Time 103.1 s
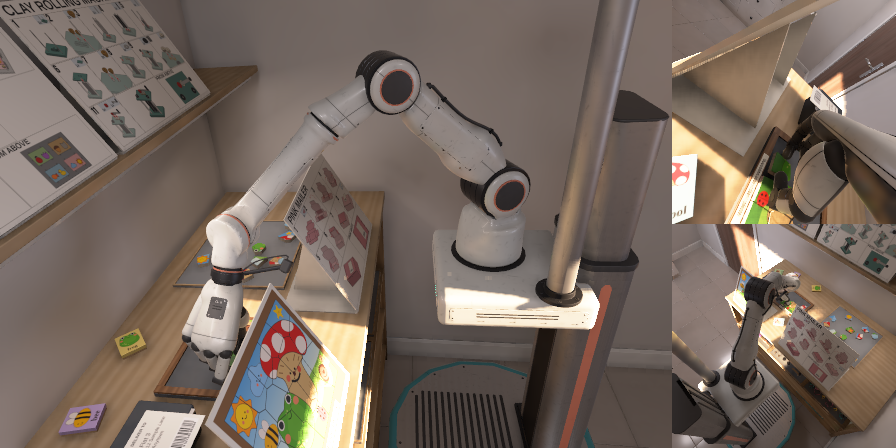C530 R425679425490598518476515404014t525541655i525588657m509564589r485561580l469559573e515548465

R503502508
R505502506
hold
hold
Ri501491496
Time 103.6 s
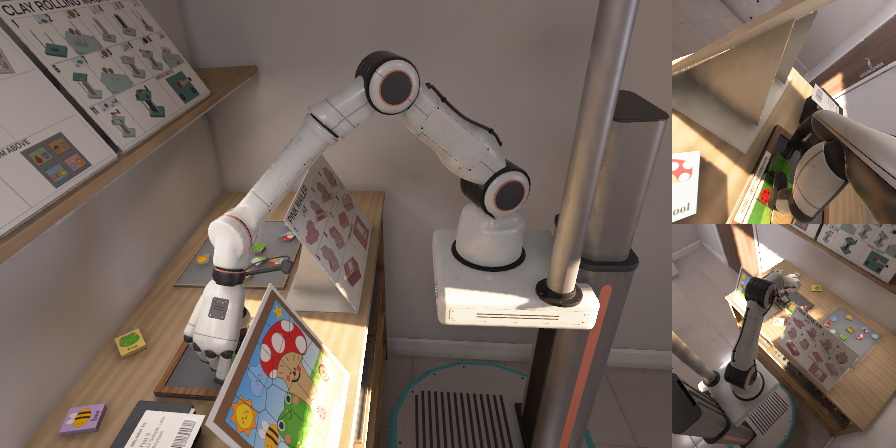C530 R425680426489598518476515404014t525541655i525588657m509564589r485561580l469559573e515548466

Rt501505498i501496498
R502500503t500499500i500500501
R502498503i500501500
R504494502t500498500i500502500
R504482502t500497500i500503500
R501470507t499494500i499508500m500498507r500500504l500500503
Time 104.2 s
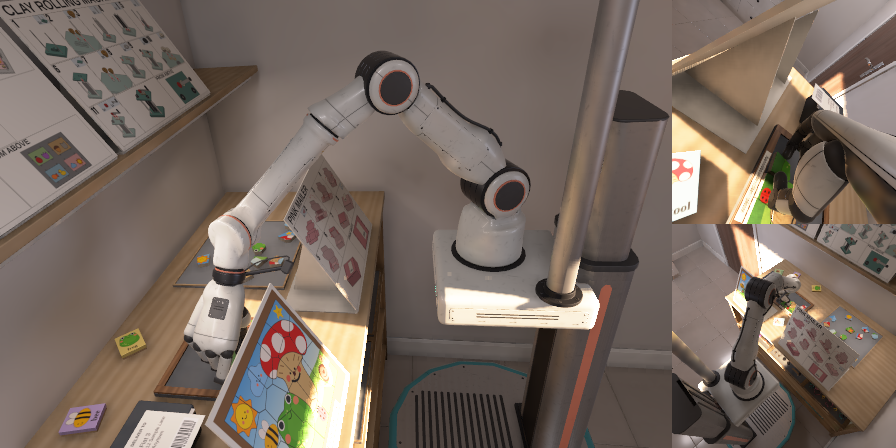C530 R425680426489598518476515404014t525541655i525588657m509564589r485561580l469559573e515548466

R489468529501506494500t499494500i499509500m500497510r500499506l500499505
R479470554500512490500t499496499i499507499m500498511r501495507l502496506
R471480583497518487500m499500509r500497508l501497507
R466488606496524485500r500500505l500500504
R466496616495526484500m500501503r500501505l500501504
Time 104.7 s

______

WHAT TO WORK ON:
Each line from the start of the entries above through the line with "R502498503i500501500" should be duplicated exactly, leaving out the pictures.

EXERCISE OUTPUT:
Time 103.1 s
C530 R425679425490598518476515404014t525541655i525588657m509564589r485561580l469559573e515548465

R503502508
R505502506
hold
hold
Ri501491496
Time 103.6 s
C530 R425680426489598518476515404014t525541655i525588657m509564589r485561580l469559573e515548466

Rt501505498i501496498
R502500503t500499500i500500501
R502498503i500501500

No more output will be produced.